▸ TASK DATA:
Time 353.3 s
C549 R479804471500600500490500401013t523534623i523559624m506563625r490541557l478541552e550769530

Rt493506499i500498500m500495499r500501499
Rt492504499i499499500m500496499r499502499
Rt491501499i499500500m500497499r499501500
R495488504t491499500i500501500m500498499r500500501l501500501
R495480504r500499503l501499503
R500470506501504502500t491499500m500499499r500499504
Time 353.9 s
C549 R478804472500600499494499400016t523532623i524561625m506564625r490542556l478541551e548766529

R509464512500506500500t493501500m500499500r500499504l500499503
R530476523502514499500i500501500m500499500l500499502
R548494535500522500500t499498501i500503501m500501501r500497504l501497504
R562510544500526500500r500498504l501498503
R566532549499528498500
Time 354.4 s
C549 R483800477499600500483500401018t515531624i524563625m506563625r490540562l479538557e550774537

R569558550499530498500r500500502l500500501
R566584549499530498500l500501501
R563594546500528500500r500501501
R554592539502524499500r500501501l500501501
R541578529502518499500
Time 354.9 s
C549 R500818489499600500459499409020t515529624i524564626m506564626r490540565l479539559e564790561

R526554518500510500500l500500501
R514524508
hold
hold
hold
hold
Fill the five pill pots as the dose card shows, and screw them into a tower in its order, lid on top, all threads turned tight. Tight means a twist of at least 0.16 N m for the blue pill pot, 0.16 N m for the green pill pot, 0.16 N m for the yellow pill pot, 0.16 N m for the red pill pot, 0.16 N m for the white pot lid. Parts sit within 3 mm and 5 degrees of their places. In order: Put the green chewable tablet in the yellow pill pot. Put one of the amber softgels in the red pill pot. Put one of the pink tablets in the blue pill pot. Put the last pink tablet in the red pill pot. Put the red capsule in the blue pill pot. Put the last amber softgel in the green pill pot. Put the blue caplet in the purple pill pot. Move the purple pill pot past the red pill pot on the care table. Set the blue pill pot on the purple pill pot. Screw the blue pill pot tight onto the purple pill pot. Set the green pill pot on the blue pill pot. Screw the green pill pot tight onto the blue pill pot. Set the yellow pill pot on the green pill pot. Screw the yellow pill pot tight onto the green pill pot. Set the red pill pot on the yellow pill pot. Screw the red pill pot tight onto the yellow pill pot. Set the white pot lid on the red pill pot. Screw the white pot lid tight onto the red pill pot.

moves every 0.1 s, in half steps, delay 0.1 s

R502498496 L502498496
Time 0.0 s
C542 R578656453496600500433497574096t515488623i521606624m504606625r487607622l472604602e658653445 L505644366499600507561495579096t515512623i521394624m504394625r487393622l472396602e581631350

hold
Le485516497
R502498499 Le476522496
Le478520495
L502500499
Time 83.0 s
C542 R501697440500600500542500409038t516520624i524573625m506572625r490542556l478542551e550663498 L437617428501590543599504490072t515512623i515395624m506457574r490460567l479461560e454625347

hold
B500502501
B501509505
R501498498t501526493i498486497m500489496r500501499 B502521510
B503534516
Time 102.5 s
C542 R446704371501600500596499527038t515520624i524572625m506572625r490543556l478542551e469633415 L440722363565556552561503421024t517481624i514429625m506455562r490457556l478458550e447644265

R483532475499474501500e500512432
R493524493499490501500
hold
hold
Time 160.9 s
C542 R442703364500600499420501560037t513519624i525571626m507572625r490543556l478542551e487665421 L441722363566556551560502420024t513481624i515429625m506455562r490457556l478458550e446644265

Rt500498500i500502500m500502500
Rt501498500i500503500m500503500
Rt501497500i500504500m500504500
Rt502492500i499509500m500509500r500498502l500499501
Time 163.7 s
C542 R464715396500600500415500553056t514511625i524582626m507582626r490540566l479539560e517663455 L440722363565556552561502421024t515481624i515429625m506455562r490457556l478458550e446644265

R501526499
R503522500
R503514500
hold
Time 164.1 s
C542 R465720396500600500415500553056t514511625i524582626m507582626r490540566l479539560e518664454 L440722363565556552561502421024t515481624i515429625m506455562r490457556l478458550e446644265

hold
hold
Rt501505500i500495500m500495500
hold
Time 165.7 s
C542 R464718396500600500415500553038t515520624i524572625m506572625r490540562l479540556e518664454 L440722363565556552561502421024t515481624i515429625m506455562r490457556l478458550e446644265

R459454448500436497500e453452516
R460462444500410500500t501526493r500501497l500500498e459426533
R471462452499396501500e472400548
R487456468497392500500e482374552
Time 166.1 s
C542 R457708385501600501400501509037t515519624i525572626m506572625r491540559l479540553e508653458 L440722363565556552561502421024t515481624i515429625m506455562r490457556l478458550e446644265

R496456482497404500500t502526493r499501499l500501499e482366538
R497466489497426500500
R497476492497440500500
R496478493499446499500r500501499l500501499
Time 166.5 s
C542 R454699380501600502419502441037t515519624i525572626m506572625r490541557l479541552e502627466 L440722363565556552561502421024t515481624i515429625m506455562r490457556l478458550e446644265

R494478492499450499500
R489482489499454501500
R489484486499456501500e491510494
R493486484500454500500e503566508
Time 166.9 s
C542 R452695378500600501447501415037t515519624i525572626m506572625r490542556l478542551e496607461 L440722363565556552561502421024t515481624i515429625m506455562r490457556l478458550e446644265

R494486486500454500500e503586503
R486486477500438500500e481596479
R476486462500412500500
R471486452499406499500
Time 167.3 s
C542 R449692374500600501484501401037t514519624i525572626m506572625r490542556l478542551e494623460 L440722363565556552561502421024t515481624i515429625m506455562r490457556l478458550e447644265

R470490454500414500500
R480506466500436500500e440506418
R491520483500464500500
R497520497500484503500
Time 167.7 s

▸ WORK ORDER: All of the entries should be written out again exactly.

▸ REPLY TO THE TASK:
Time 353.3 s
C549 R479804471500600500490500401013t523534623i523559624m506563625r490541557l478541552e550769530

Rt493506499i500498500m500495499r500501499
Rt492504499i499499500m500496499r499502499
Rt491501499i499500500m500497499r499501500
R495488504t491499500i500501500m500498499r500500501l501500501
R495480504r500499503l501499503
R500470506501504502500t491499500m500499499r500499504
Time 353.9 s
C549 R478804472500600499494499400016t523532623i524561625m506564625r490542556l478541551e548766529

R509464512500506500500t493501500m500499500r500499504l500499503
R530476523502514499500i500501500m500499500l500499502
R548494535500522500500t499498501i500503501m500501501r500497504l501497504
R562510544500526500500r500498504l501498503
R566532549499528498500
Time 354.4 s
C549 R483800477499600500483500401018t515531624i524563625m506563625r490540562l479538557e550774537

R569558550499530498500r500500502l500500501
R566584549499530498500l500501501
R563594546500528500500r500501501
R554592539502524499500r500501501l500501501
R541578529502518499500
Time 354.9 s
C549 R500818489499600500459499409020t515529624i524564626m506564626r490540565l479539559e564790561

R526554518500510500500l500500501
R514524508
hold
hold
hold
hold
Fill the five pill pots as the dose card shows, and screw them into a tower in its order, lid on top, all threads turned tight. Tight means a twist of at least 0.16 N m for the blue pill pot, 0.16 N m for the green pill pot, 0.16 N m for the yellow pill pot, 0.16 N m for the red pill pot, 0.16 N m for the white pot lid. Parts sit within 3 mm and 5 degrees of their places. In order: Put the green chewable tablet in the yellow pill pot. Put one of the amber softgels in the red pill pot. Put one of the pink tablets in the blue pill pot. Put the last pink tablet in the red pill pot. Put the red capsule in the blue pill pot. Put the last amber softgel in the green pill pot. Put the blue caplet in the purple pill pot. Move the purple pill pot past the red pill pot on the care table. Set the blue pill pot on the purple pill pot. Screw the blue pill pot tight onto the purple pill pot. Set the green pill pot on the blue pill pot. Screw the green pill pot tight onto the blue pill pot. Set the yellow pill pot on the green pill pot. Screw the yellow pill pot tight onto the green pill pot. Set the red pill pot on the yellow pill pot. Screw the red pill pot tight onto the yellow pill pot. Set the white pot lid on the red pill pot. Screw the white pot lid tight onto the red pill pot.

moves every 0.1 s, in half steps, delay 0.1 s

R502498496 L502498496
Time 0.0 s
C542 R578656453496600500433497574096t515488623i521606624m504606625r487607622l472604602e658653445 L505644366499600507561495579096t515512623i521394624m504394625r487393622l472396602e581631350

hold
Le485516497
R502498499 Le476522496
Le478520495
L502500499
Time 83.0 s
C542 R501697440500600500542500409038t516520624i524573625m506572625r490542556l478542551e550663498 L437617428501590543599504490072t515512623i515395624m506457574r490460567l479461560e454625347

hold
B500502501
B501509505
R501498498t501526493i498486497m500489496r500501499 B502521510
B503534516
Time 102.5 s
C542 R446704371501600500596499527038t515520624i524572625m506572625r490543556l478542551e469633415 L440722363565556552561503421024t517481624i514429625m506455562r490457556l478458550e447644265

R483532475499474501500e500512432
R493524493499490501500
hold
hold
Time 160.9 s
C542 R442703364500600499420501560037t513519624i525571626m507572625r490543556l478542551e487665421 L441722363566556551560502420024t513481624i515429625m506455562r490457556l478458550e446644265

Rt500498500i500502500m500502500
Rt501498500i500503500m500503500
Rt501497500i500504500m500504500
Rt502492500i499509500m500509500r500498502l500499501
Time 163.7 s
C542 R464715396500600500415500553056t514511625i524582626m507582626r490540566l479539560e517663455 L440722363565556552561502421024t515481624i515429625m506455562r490457556l478458550e446644265

R501526499
R503522500
R503514500
hold
Time 164.1 s
C542 R465720396500600500415500553056t514511625i524582626m507582626r490540566l479539560e518664454 L440722363565556552561502421024t515481624i515429625m506455562r490457556l478458550e446644265

hold
hold
Rt501505500i500495500m500495500
hold
Time 165.7 s
C542 R464718396500600500415500553038t515520624i524572625m506572625r490540562l479540556e518664454 L440722363565556552561502421024t515481624i515429625m506455562r490457556l478458550e446644265

R459454448500436497500e453452516
R460462444500410500500t501526493r500501497l500500498e459426533
R471462452499396501500e472400548
R487456468497392500500e482374552
Time 166.1 s
C542 R457708385501600501400501509037t515519624i525572626m506572625r491540559l479540553e508653458 L440722363565556552561502421024t515481624i515429625m506455562r490457556l478458550e446644265

R496456482497404500500t502526493r499501499l500501499e482366538
R497466489497426500500
R497476492497440500500
R496478493499446499500r500501499l500501499
Time 166.5 s
C542 R454699380501600502419502441037t515519624i525572626m506572625r490541557l479541552e502627466 L440722363565556552561502421024t515481624i515429625m506455562r490457556l478458550e446644265

R494478492499450499500
R489482489499454501500
R489484486499456501500e491510494
R493486484500454500500e503566508
Time 166.9 s
C542 R452695378500600501447501415037t515519624i525572626m506572625r490542556l478542551e496607461 L440722363565556552561502421024t515481624i515429625m506455562r490457556l478458550e446644265

R494486486500454500500e503586503
R486486477500438500500e481596479
R476486462500412500500
R471486452499406499500
Time 167.3 s
C542 R449692374500600501484501401037t514519624i525572626m506572625r490542556l478542551e494623460 L440722363565556552561502421024t515481624i515429625m506455562r490457556l478458550e447644265

R470490454500414500500
R480506466500436500500e440506418
R491520483500464500500
R497520497500484503500
Time 167.7 s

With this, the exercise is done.